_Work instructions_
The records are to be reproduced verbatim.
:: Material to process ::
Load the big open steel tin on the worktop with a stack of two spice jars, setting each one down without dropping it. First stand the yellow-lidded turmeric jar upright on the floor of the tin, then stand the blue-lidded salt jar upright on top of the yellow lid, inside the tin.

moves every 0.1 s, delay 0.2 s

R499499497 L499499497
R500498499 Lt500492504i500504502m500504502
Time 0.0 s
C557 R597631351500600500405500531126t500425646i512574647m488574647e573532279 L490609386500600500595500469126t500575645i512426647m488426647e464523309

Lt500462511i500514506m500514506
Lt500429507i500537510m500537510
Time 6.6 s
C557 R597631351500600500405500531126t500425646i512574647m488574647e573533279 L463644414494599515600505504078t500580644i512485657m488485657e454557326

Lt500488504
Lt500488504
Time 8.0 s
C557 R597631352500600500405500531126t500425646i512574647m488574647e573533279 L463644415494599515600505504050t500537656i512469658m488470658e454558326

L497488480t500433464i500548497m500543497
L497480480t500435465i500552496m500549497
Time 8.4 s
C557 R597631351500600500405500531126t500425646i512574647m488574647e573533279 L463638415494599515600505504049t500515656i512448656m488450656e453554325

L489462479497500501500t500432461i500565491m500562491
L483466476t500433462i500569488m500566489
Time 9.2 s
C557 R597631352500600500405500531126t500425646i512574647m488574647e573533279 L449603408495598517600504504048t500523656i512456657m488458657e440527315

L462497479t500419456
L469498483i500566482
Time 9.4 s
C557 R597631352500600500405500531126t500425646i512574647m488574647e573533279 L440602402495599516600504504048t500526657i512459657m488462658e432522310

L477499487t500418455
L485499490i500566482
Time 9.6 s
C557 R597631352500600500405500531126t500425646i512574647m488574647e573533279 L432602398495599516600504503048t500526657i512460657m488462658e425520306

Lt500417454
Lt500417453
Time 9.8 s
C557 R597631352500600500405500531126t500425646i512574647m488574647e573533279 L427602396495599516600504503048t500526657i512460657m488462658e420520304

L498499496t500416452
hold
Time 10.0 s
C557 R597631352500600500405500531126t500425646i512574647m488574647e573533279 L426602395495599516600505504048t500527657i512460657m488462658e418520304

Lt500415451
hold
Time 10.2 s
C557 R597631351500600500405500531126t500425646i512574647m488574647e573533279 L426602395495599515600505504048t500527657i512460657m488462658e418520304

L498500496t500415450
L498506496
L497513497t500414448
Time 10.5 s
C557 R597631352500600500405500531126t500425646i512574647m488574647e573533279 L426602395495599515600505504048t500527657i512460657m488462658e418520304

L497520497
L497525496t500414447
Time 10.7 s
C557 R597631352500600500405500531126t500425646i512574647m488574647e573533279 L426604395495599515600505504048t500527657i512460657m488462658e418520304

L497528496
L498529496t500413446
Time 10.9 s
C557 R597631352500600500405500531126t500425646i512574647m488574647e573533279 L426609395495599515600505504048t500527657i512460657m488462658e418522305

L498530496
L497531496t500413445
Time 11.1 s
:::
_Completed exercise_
Load the big open steel tin on the worktop with a stack of two spice jars, setting each one down without dropping it. First stand the yellow-lidded turmeric jar upright on the floor of the tin, then stand the blue-lidded salt jar upright on top of the yellow lid, inside the tin.

moves every 0.1 s, delay 0.2 s

R499499497 L499499497
R500498499 Lt500492504i500504502m500504502
Time 0.0 s
C557 R597631351500600500405500531126t500425646i512574647m488574647e573532279 L490609386500600500595500469126t500575645i512426647m488426647e464523309

Lt500462511i500514506m500514506
Lt500429507i500537510m500537510
Time 6.6 s
C557 R597631351500600500405500531126t500425646i512574647m488574647e573533279 L463644414494599515600505504078t500580644i512485657m488485657e454557326

Lt500488504
Lt500488504
Time 8.0 s
C557 R597631352500600500405500531126t500425646i512574647m488574647e573533279 L463644415494599515600505504050t500537656i512469658m488470658e454558326

L497488480t500433464i500548497m500543497
L497480480t500435465i500552496m500549497
Time 8.4 s
C557 R597631351500600500405500531126t500425646i512574647m488574647e573533279 L463638415494599515600505504049t500515656i512448656m488450656e453554325

L489462479497500501500t500432461i500565491m500562491
L483466476t500433462i500569488m500566489
Time 9.2 s
C557 R597631352500600500405500531126t500425646i512574647m488574647e573533279 L449603408495598517600504504048t500523656i512456657m488458657e440527315

L462497479t500419456
L469498483i500566482
Time 9.4 s
C557 R597631352500600500405500531126t500425646i512574647m488574647e573533279 L440602402495599516600504504048t500526657i512459657m488462658e432522310

L477499487t500418455
L485499490i500566482
Time 9.6 s
C557 R597631352500600500405500531126t500425646i512574647m488574647e573533279 L432602398495599516600504503048t500526657i512460657m488462658e425520306

Lt500417454
Lt500417453
Time 9.8 s
C557 R597631352500600500405500531126t500425646i512574647m488574647e573533279 L427602396495599516600504503048t500526657i512460657m488462658e420520304

L498499496t500416452
hold
Time 10.0 s
C557 R597631352500600500405500531126t500425646i512574647m488574647e573533279 L426602395495599516600505504048t500527657i512460657m488462658e418520304

Lt500415451
hold
Time 10.2 s
C557 R597631351500600500405500531126t500425646i512574647m488574647e573533279 L426602395495599515600505504048t500527657i512460657m488462658e418520304

L498500496t500415450
L498506496
L497513497t500414448
Time 10.5 s
C557 R597631352500600500405500531126t500425646i512574647m488574647e573533279 L426602395495599515600505504048t500527657i512460657m488462658e418520304

L497520497
L497525496t500414447
Time 10.7 s
C557 R597631352500600500405500531126t500425646i512574647m488574647e573533279 L426604395495599515600505504048t500527657i512460657m488462658e418520304

L497528496
L498529496t500413446
Time 10.9 s
C557 R597631352500600500405500531126t500425646i512574647m488574647e573533279 L426609395495599515600505504048t500527657i512460657m488462658e418522305

L498530496
L497531496t500413445
Time 11.1 s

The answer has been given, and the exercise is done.